Release of legal claims
As long as you do not have an employment contract with your employee, then you can include a release of claims or a covenant not to sue in your termination agreement. This means that by signing the agreement and in exchange for the severance pay, the employee agrees not to sue you or make legal claims against you in connection with his employment or termination. For example, you could prohibit claims of unlawful termination or employment discrimination.
Even if there is no reason to think the employee will sue you, this release of claims is standard in severance agreements.
Return of company property
You will also want to include a return of property section where you list out what the employee has that belongs to the company and by when and how it should be returned. For example, many people ask if the company will pay for the shipping of company items back to the office. If you are not prepared to pay for that or if you want them returned a different way, you will want to include that in this section.

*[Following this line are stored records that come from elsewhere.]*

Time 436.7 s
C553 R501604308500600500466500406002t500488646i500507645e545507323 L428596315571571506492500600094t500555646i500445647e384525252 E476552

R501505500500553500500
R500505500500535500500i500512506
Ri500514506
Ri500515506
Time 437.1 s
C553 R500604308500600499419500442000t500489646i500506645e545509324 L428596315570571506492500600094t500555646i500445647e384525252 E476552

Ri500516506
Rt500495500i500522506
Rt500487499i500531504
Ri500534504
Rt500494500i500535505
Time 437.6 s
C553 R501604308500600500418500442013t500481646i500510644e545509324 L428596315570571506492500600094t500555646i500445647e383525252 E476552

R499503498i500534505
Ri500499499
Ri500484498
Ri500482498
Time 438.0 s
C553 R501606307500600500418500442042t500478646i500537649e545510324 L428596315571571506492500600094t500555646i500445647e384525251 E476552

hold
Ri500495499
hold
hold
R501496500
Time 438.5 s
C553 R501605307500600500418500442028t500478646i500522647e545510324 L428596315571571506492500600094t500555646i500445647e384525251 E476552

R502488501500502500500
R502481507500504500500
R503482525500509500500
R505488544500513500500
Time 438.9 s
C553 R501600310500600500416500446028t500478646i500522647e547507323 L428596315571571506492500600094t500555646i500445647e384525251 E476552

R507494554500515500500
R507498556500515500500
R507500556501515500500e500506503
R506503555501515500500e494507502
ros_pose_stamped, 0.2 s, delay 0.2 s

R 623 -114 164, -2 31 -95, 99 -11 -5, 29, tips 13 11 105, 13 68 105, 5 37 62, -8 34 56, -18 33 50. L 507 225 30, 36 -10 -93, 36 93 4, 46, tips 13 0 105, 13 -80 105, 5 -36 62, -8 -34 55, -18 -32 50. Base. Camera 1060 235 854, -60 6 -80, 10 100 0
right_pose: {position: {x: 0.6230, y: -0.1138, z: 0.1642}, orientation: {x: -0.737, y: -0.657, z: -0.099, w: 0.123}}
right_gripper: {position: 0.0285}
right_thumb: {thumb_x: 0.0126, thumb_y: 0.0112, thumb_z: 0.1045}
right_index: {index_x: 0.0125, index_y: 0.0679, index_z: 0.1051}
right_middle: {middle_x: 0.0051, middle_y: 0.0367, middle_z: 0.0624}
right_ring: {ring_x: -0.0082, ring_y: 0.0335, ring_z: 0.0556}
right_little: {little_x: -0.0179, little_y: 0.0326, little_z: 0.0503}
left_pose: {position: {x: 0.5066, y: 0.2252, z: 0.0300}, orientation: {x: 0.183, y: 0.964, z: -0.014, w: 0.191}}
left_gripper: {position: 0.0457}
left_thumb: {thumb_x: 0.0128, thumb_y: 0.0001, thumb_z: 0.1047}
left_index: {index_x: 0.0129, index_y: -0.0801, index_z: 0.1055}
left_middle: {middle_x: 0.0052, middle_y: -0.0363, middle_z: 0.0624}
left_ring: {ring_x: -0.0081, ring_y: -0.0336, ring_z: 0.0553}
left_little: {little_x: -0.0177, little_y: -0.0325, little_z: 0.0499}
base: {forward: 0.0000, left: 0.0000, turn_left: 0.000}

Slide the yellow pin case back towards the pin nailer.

Provide a deadline to sign the severance agreement
You want to make sure the employee knows when they have until to sign the agreement and, if they are age 40 or over, that will be 21 days from date of termination (and they also get 7 more days to change their mind after signing).
If the employee is 39 or younger, usually 5-10 days is plenty for someone to consider the severance agreement and sign.
This age distinction is because of the Age Discrimination in Employment Act (ADEA) that protects employees who are age 40 or older, and provides especially specific parameters to protect them around terminations. You can read more here.
The Bottom Line
A severance agreement is absolutely necessary if you are going to provide a terminated employee severance pay. The agreement serves to protect you and your business from legal issues with a soon-to-be former employee. We also advise you to consult your attorney on all matters regarding severance pay and termination of an employee to be thorough.